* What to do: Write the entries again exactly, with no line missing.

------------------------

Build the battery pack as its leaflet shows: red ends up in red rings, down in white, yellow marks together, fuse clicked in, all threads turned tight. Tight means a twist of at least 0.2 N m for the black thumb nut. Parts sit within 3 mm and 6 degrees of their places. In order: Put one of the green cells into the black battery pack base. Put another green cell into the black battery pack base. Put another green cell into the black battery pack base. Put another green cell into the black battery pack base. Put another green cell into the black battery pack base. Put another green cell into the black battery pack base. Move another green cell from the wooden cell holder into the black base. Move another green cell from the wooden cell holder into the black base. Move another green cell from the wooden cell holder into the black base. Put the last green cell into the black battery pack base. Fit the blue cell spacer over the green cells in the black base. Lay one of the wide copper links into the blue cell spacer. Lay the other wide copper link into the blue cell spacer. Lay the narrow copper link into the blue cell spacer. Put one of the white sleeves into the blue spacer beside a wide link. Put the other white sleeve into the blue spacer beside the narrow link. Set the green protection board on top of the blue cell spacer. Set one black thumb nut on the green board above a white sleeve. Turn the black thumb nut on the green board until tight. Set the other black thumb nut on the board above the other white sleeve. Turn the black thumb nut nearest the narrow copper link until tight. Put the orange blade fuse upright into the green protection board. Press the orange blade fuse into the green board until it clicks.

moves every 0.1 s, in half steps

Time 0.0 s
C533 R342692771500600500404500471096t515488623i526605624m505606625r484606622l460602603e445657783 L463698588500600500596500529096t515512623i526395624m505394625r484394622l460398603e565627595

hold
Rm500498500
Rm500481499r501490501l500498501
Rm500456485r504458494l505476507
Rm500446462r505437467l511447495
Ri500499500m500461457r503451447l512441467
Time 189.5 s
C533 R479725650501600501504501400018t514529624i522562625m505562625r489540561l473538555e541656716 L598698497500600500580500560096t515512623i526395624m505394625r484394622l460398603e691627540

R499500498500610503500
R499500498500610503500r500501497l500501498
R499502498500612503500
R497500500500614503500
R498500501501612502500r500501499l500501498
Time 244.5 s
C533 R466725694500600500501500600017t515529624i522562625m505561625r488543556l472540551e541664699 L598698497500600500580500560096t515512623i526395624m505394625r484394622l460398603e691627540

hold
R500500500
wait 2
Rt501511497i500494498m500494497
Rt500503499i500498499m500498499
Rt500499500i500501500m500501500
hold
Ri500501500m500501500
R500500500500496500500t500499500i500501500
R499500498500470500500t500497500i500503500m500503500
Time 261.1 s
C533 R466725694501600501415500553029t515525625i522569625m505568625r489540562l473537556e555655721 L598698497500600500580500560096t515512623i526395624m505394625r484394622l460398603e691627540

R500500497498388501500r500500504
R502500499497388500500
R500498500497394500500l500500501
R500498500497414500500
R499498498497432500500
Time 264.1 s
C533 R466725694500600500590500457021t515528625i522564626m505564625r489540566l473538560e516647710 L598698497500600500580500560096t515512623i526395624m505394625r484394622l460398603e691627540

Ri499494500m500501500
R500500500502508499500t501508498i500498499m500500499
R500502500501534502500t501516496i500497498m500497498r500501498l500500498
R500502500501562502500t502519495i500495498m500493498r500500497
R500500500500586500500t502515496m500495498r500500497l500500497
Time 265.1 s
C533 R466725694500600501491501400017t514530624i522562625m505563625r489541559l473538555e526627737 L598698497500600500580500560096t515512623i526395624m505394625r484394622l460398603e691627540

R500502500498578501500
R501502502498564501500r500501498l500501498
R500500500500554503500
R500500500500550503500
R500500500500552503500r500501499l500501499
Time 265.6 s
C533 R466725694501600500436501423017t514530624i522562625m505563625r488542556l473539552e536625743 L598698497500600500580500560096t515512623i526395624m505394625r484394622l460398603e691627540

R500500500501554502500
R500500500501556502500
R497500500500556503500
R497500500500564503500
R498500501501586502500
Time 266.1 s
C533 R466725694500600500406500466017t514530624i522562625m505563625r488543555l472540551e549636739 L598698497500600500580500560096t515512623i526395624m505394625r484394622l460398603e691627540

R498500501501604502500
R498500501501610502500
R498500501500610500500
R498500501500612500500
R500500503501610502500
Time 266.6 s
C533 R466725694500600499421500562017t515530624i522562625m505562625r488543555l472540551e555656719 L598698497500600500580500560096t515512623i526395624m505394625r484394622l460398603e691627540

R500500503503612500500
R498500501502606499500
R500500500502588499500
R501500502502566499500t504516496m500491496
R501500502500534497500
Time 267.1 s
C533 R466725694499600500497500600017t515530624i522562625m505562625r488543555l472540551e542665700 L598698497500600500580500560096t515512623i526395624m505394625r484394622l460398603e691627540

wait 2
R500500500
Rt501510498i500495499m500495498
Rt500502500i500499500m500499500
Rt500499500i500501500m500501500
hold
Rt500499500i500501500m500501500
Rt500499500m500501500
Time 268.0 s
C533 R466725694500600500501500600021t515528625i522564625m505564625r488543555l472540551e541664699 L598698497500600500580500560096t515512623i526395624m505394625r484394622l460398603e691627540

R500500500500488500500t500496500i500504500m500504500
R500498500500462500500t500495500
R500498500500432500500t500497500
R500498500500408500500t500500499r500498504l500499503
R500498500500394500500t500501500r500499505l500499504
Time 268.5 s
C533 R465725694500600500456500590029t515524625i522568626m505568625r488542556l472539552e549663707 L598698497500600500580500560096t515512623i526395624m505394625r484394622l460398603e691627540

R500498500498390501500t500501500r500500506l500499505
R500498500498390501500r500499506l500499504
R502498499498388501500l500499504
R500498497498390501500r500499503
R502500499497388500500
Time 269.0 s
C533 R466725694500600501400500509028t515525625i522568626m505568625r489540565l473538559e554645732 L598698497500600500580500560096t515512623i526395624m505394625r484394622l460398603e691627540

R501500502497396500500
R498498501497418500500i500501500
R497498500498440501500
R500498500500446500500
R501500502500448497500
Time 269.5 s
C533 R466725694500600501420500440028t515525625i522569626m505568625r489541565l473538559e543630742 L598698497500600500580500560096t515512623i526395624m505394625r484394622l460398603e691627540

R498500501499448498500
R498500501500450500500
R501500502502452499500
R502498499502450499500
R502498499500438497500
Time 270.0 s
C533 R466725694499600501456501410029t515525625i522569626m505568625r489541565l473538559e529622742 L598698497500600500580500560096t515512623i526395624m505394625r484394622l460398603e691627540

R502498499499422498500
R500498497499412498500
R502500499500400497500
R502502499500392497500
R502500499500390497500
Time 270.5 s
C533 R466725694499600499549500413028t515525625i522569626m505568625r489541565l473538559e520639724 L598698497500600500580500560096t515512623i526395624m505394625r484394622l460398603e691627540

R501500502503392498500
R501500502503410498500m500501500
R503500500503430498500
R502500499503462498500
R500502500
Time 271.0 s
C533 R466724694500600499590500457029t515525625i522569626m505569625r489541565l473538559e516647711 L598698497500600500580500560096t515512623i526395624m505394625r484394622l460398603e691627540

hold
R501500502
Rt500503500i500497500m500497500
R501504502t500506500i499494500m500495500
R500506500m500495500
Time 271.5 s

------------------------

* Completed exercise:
Build the battery pack as its leaflet shows: red ends up in red rings, down in white, yellow marks together, fuse clicked in, all threads turned tight. Tight means a twist of at least 0.2 N m for the black thumb nut. Parts sit within 3 mm and 6 degrees of their places. In order: Put one of the green cells into the black battery pack base. Put another green cell into the black battery pack base. Put another green cell into the black battery pack base. Put another green cell into the black battery pack base. Put another green cell into the black battery pack base. Put another green cell into the black battery pack base. Move another green cell from the wooden cell holder into the black base. Move another green cell from the wooden cell holder into the black base. Move another green cell from the wooden cell holder into the black base. Put the last green cell into the black battery pack base. Fit the blue cell spacer over the green cells in the black base. Lay one of the wide copper links into the blue cell spacer. Lay the other wide copper link into the blue cell spacer. Lay the narrow copper link into the blue cell spacer. Put one of the white sleeves into the blue spacer beside a wide link. Put the other white sleeve into the blue spacer beside the narrow link. Set the green protection board on top of the blue cell spacer. Set one black thumb nut on the green board above a white sleeve. Turn the black thumb nut on the green board until tight. Set the other black thumb nut on the board above the other white sleeve. Turn the black thumb nut nearest the narrow copper link until tight. Put the orange blade fuse upright into the green protection board. Press the orange blade fuse into the green board until it clicks.

moves every 0.1 s, in half steps

Time 0.0 s
C533 R342692771500600500404500471096t515488623i526605624m505606625r484606622l460602603e445657783 L463698588500600500596500529096t515512623i526395624m505394625r484394622l460398603e565627595

hold
Rm500498500
Rm500481499r501490501l500498501
Rm500456485r504458494l505476507
Rm500446462r505437467l511447495
Ri500499500m500461457r503451447l512441467
Time 189.5 s
C533 R479725650501600501504501400018t514529624i522562625m505562625r489540561l473538555e541656716 L598698497500600500580500560096t515512623i526395624m505394625r484394622l460398603e691627540

R499500498500610503500
R499500498500610503500r500501497l500501498
R499502498500612503500
R497500500500614503500
R498500501501612502500r500501499l500501498
Time 244.5 s
C533 R466725694500600500501500600017t515529624i522562625m505561625r488543556l472540551e541664699 L598698497500600500580500560096t515512623i526395624m505394625r484394622l460398603e691627540

hold
R500500500
wait 2
Rt501511497i500494498m500494497
Rt500503499i500498499m500498499
Rt500499500i500501500m500501500
hold
Ri500501500m500501500
R500500500500496500500t500499500i500501500
R499500498500470500500t500497500i500503500m500503500
Time 261.1 s
C533 R466725694501600501415500553029t515525625i522569625m505568625r489540562l473537556e555655721 L598698497500600500580500560096t515512623i526395624m505394625r484394622l460398603e691627540

R500500497498388501500r500500504
R502500499497388500500
R500498500497394500500l500500501
R500498500497414500500
R499498498497432500500
Time 264.1 s
C533 R466725694500600500590500457021t515528625i522564626m505564625r489540566l473538560e516647710 L598698497500600500580500560096t515512623i526395624m505394625r484394622l460398603e691627540

Ri499494500m500501500
R500500500502508499500t501508498i500498499m500500499
R500502500501534502500t501516496i500497498m500497498r500501498l500500498
R500502500501562502500t502519495i500495498m500493498r500500497
R500500500500586500500t502515496m500495498r500500497l500500497
Time 265.1 s
C533 R466725694500600501491501400017t514530624i522562625m505563625r489541559l473538555e526627737 L598698497500600500580500560096t515512623i526395624m505394625r484394622l460398603e691627540

R500502500498578501500
R501502502498564501500r500501498l500501498
R500500500500554503500
R500500500500550503500
R500500500500552503500r500501499l500501499
Time 265.6 s
C533 R466725694501600500436501423017t514530624i522562625m505563625r488542556l473539552e536625743 L598698497500600500580500560096t515512623i526395624m505394625r484394622l460398603e691627540

R500500500501554502500
R500500500501556502500
R497500500500556503500
R497500500500564503500
R498500501501586502500
Time 266.1 s
C533 R466725694500600500406500466017t514530624i522562625m505563625r488543555l472540551e549636739 L598698497500600500580500560096t515512623i526395624m505394625r484394622l460398603e691627540

R498500501501604502500
R498500501501610502500
R498500501500610500500
R498500501500612500500
R500500503501610502500
Time 266.6 s
C533 R466725694500600499421500562017t515530624i522562625m505562625r488543555l472540551e555656719 L598698497500600500580500560096t515512623i526395624m505394625r484394622l460398603e691627540

R500500503503612500500
R498500501502606499500
R500500500502588499500
R501500502502566499500t504516496m500491496
R501500502500534497500
Time 267.1 s
C533 R466725694499600500497500600017t515530624i522562625m505562625r488543555l472540551e542665700 L598698497500600500580500560096t515512623i526395624m505394625r484394622l460398603e691627540

wait 2
R500500500
Rt501510498i500495499m500495498
Rt500502500i500499500m500499500
Rt500499500i500501500m500501500
hold
Rt500499500i500501500m500501500
Rt500499500m500501500
Time 268.0 s
C533 R466725694500600500501500600021t515528625i522564625m505564625r488543555l472540551e541664699 L598698497500600500580500560096t515512623i526395624m505394625r484394622l460398603e691627540

R500500500500488500500t500496500i500504500m500504500
R500498500500462500500t500495500
R500498500500432500500t500497500
R500498500500408500500t500500499r500498504l500499503
R500498500500394500500t500501500r500499505l500499504
Time 268.5 s
C533 R465725694500600500456500590029t515524625i522568626m505568625r488542556l472539552e549663707 L598698497500600500580500560096t515512623i526395624m505394625r484394622l460398603e691627540

R500498500498390501500t500501500r500500506l500499505
R500498500498390501500r500499506l500499504
R502498499498388501500l500499504
R500498497498390501500r500499503
R502500499497388500500
Time 269.0 s
C533 R466725694500600501400500509028t515525625i522568626m505568625r489540565l473538559e554645732 L598698497500600500580500560096t515512623i526395624m505394625r484394622l460398603e691627540

R501500502497396500500
R498498501497418500500i500501500
R497498500498440501500
R500498500500446500500
R501500502500448497500
Time 269.5 s
C533 R466725694500600501420500440028t515525625i522569626m505568625r489541565l473538559e543630742 L598698497500600500580500560096t515512623i526395624m505394625r484394622l460398603e691627540

R498500501499448498500
R498500501500450500500
R501500502502452499500
R502498499502450499500
R502498499500438497500
Time 270.0 s
C533 R466725694499600501456501410029t515525625i522569626m505568625r489541565l473538559e529622742 L598698497500600500580500560096t515512623i526395624m505394625r484394622l460398603e691627540

R502498499499422498500
R500498497499412498500
R502500499500400497500
R502502499500392497500
R502500499500390497500
Time 270.5 s
C533 R466725694499600499549500413028t515525625i522569626m505568625r489541565l473538559e520639724 L598698497500600500580500560096t515512623i526395624m505394625r484394622l460398603e691627540

R501500502503392498500
R501500502503410498500m500501500
R503500500503430498500
R502500499503462498500
R500502500
Time 271.0 s
C533 R466724694500600499590500457029t515525625i522569626m505569625r489541565l473538559e516647711 L598698497500600500580500560096t515512623i526395624m505394625r484394622l460398603e691627540

hold
R501500502
Rt500503500i500497500m500497500
R501504502t500506500i499494500m500495500
R500506500m500495500
Time 271.5 s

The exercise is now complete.